A fail-safe system defaults to a state that causes no harm when a fault occurs.
The safe state is defined by the application. A barrier that defaults to closed is fail-safe. A barrier that defaults to open is not.
Design Principle
Fail-safe design requires identifying the least-dangerous state for every possible failure mode, then engineering the system so every fault drives toward that state.
2 approaches:
- Normally energised
The safe state requires power. Failure cuts power and the system moves to the unsafe state. Avoid. - Normally de-energised
The safe state is the unpowered state. Failure cuts power and the system defaults to safe. Preferred.
Fail-Stop
A fail-stop system halts completely when a fault is detected rather than continuing in a degraded or undefined state.

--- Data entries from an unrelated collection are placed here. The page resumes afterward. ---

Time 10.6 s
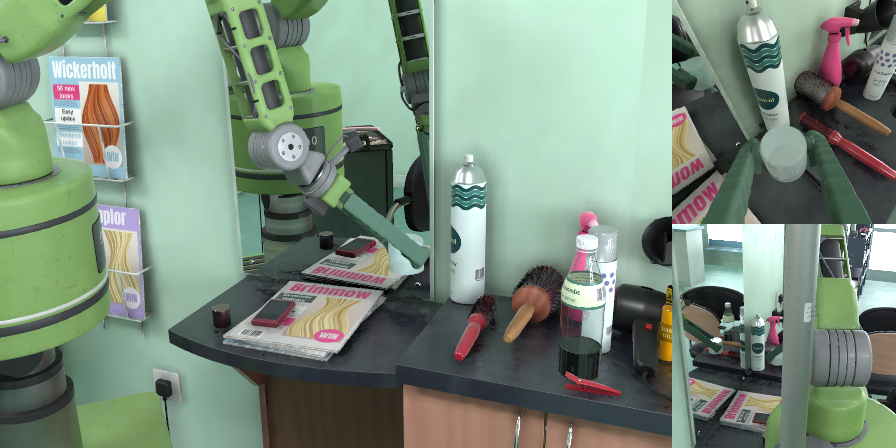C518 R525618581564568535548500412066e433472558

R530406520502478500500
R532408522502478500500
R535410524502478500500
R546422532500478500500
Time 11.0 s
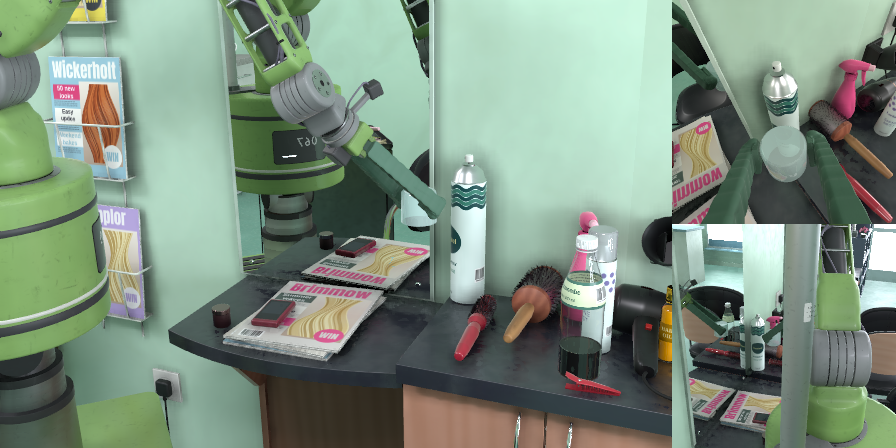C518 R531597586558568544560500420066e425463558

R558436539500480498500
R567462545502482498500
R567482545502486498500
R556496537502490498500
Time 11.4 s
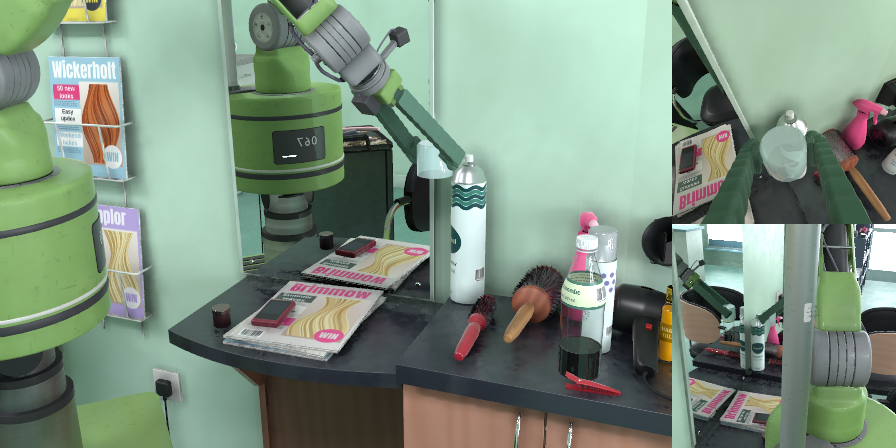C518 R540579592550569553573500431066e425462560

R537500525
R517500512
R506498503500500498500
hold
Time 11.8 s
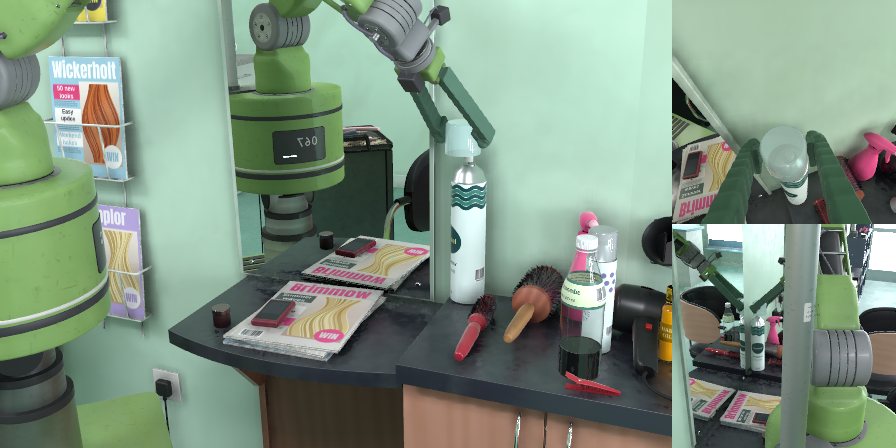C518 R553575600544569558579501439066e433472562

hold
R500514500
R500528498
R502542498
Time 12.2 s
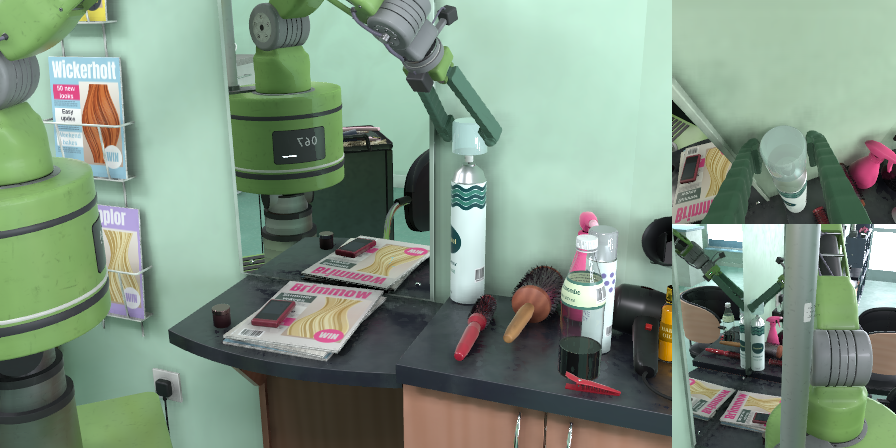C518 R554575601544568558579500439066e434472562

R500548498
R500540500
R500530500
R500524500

Stopping is preferable to degraded operation because:
- Wrong output is worse than no output
Downstream systems and human operators can handle absence of data. They cannot safely handle incorrect data presented as correct. - Corrupt state propagates
An MCU executing with corrupted memory or wrong sensor readings spreads errors through every system that depends on it. - Degraded behaviour is often undetectable
A system that appears to be running hides the fault. A stopped system makes the fault immediately visible and diagnosable. - Undefined states cause unpredictable physical effects
An actuator commanded by corrupted logic may drive a motor, open a valve, or apply a brake in an unintended way. The physical consequence of wrong action exceeds the consequence of no action in most safety-critical contexts.
Examples
Railway Crossing Example
Option A: warning light normally OFF. On failure, the light goes dark, which looks like no train is coming. Dangerous.
Option B: green light normally ON. On failure, the light goes dark, interpreted as unsafe. Safe.
Option B is fail-safe.
Headlight Flash Convention
International standard: flash means “I am stopping, you go.” If both drivers flash, both stop.
Opposite convention: flash means “I am coming.” If both flash, both proceed, risking collision.
The first convention is fail-safe; the second is not.